Exhibit 1 of this preamble details the EPA-estimated annual average national costs (accounting for labor and non-labor expenses). Laboratory analysis and sample shipping account for approximately 65 percent of the estimated total national cost for the implementation of UCMR 5. EPA estimated laboratory costs based on consultations with multiple commercial drinking water testing laboratories. EPA's cost estimates for the laboratory methods include shipping and analysis.

EPA expects that states will incur modest labor costs associated with voluntary assistance with the implementation of UCMR 5. EPA estimated state costs using the relevant assumptions from the State Resource Model developed by the Association of State Drinking Water Administrators (ASDWA) (ASDWA, 2013) to help states forecast resource needs. Model estimates were adjusted to account for actual levels of state participation under UCMR 4. State assistance with EPA's implementation of UCMR 5 is voluntary; thus, the level of effort is expected to vary among states and will depend on their individual agreements with EPA.

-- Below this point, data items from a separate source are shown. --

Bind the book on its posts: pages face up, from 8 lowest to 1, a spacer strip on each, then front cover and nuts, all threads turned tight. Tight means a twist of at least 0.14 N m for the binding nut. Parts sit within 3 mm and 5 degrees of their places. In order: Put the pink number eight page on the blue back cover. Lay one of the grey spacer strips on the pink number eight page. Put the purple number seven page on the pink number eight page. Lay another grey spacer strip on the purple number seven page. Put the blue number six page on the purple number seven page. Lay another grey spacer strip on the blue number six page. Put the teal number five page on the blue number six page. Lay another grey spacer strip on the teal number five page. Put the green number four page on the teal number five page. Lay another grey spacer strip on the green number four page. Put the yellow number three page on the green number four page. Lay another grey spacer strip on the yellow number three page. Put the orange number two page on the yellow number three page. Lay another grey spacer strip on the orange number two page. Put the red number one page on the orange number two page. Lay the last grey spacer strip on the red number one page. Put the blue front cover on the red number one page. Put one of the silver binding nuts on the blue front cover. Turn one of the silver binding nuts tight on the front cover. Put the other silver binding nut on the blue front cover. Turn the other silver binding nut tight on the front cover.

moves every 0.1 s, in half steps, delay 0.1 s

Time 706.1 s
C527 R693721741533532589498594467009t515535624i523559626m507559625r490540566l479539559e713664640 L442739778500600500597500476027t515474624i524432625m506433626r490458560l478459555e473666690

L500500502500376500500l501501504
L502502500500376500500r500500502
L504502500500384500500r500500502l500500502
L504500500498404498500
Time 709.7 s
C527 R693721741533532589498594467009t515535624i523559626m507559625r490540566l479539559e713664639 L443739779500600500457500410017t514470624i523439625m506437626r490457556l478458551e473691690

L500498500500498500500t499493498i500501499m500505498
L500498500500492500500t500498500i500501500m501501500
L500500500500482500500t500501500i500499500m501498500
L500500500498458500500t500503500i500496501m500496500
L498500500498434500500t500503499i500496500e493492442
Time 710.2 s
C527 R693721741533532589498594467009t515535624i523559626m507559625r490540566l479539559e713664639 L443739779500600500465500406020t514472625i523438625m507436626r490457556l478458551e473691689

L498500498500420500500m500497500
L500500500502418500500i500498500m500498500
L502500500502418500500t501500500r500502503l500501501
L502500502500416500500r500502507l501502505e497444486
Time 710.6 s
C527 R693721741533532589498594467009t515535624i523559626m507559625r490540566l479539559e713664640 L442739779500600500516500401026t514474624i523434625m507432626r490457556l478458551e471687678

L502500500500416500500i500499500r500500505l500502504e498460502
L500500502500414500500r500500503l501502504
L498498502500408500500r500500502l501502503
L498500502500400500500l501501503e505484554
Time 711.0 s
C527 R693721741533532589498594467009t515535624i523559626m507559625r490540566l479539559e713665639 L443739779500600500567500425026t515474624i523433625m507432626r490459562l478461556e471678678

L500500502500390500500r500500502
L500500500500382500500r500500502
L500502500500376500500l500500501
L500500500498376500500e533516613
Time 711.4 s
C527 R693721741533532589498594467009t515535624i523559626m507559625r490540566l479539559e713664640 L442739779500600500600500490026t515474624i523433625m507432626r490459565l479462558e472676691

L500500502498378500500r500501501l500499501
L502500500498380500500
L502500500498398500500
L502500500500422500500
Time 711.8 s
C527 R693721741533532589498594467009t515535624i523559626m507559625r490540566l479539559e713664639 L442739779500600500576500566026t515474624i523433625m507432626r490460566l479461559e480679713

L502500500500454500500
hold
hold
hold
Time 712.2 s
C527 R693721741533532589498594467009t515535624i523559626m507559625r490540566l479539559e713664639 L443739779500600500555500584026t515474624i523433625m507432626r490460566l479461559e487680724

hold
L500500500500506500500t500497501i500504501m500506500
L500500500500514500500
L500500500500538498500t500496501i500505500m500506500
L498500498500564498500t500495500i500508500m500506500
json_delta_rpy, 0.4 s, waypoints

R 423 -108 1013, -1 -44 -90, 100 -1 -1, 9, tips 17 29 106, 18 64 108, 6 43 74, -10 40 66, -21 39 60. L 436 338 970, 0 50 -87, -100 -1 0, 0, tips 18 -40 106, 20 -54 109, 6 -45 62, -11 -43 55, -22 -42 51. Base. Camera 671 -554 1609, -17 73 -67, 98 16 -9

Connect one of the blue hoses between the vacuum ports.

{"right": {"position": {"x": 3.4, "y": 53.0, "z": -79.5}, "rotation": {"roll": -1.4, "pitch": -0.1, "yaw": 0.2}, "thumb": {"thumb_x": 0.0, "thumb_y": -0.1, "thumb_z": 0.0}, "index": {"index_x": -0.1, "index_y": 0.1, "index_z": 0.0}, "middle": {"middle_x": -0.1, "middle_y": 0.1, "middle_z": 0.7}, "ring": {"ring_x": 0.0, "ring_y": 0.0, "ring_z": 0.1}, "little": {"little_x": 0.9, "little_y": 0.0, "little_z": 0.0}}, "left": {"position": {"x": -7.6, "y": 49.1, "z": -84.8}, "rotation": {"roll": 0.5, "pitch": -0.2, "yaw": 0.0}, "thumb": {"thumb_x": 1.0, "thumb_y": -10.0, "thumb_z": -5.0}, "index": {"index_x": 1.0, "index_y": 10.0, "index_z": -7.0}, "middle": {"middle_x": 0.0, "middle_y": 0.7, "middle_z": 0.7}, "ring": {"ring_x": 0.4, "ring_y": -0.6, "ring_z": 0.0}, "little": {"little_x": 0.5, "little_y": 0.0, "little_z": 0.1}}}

EPA assumes that one-third of the systems will collect samples during each of the three sample-collection years from January 2023 through December 2025.

Exhibit 1—Estimated Average Annual Costs of UCMR 5 1
EntityAverage annual cost (million) (2022-2026) 2
1 Based on the scope of small-system monitoring described in AWIA.
2 Totals may not equal the sum of components due to rounding.
3 Labor costs pertain to PWSs, states, and EPA. Costs include activities such as reading the final rule, notifying systems selected to participate, sample collection, data review, reporting, and record keeping.
4 Non-labor costs will be incurred primarily by EPA and by large and very large PWSs. They include the cost of shipping samples to laboratories for testing and the cost of the laboratory analyses.
5 For a typical UCMR program that involves the expanded scope prescribed by AWIA, EPA estimates an average annual cost to the agency of $17M/year (over a 5-year cycle) ($2M/year for the representative sample of 800 PWSs serving between 25 and 3,299 people and $15M/year for all PWSs serving between 3,300 and 10,000 people). The projected cost to EPA for UCMR 5 implementation is lower than for a typical UCMR program because of lower sample analysis expenses. Those lower expenses are a result of analytical method efficiencies ( i.e., being able to monitor for 30 chemicals with only three analytical methods).
Small PWSs (25-10,000), including labor 3 only (non-labor costs 4 paid for by EPA)$0.3
Large PWSs (10,001-100,000), including labor and non-labor costs7.0
Very Large PWSs (100,001 and greater), including labor and non-labor costs2.2
States, including labor costs related to implementation coordination0.8
EPA, including labor for implementation and non-labor for small system testing5 10.5
Average Annual National Total20.8

Additional details regarding EPA's cost assumptions and estimates can be found in the Information Collection Request (ICR) (USEPA, 2021b), ICR Number 2040-0304, which presents estimated cost and labor hours for the 5-year UCMR 5 period of 2022-2026. Copies of the ICR may be obtained from the EPA public docket for this final rule under Docket ID No. EPA-HQ-OW-2020-0530.

2. What are the benefits of this action?

The public benefits from the information about whether or not unregulated contaminants are present in their drinking water. If contaminants are not found, consumer confidence in their drinking water should improve. If contaminants are found, related health effects may be avoided when subsequent actions, such as regulations, are implemented, reducing or eliminating those contaminants.

II. Public Participation

A. What meetings have been held in preparation for UCMR 5?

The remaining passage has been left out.